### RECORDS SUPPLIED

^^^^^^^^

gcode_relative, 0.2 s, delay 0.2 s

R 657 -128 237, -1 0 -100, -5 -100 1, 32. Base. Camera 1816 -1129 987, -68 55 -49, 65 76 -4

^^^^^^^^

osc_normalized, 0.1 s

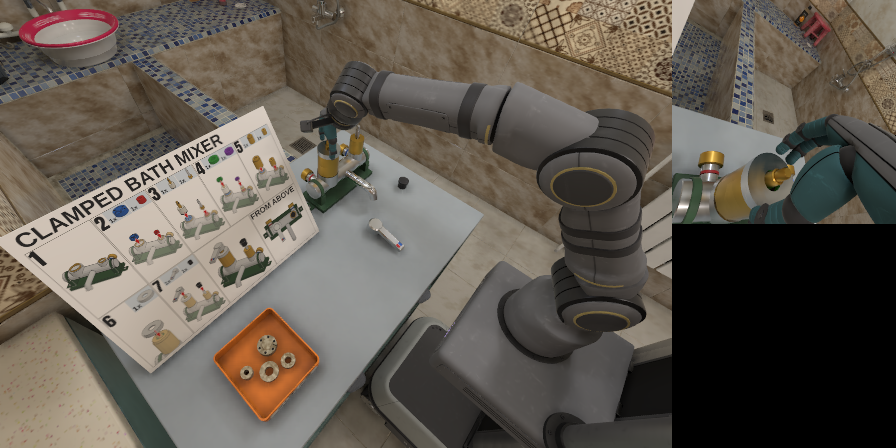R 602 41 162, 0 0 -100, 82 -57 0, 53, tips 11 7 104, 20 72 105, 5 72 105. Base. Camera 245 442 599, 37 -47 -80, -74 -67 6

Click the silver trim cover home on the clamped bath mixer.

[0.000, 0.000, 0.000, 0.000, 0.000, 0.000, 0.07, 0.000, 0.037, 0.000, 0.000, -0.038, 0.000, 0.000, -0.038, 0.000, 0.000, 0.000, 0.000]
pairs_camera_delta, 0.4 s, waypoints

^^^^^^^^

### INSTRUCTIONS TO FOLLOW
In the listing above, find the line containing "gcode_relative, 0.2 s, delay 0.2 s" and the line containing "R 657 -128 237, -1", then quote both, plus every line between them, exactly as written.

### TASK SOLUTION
gcode_relative, 0.2 s, delay 0.2 s

R 657 -128 237, -1 0 -100, -5 -100 1, 32. Base. Camera 1816 -1129 987, -68 55 -49, 65 76 -4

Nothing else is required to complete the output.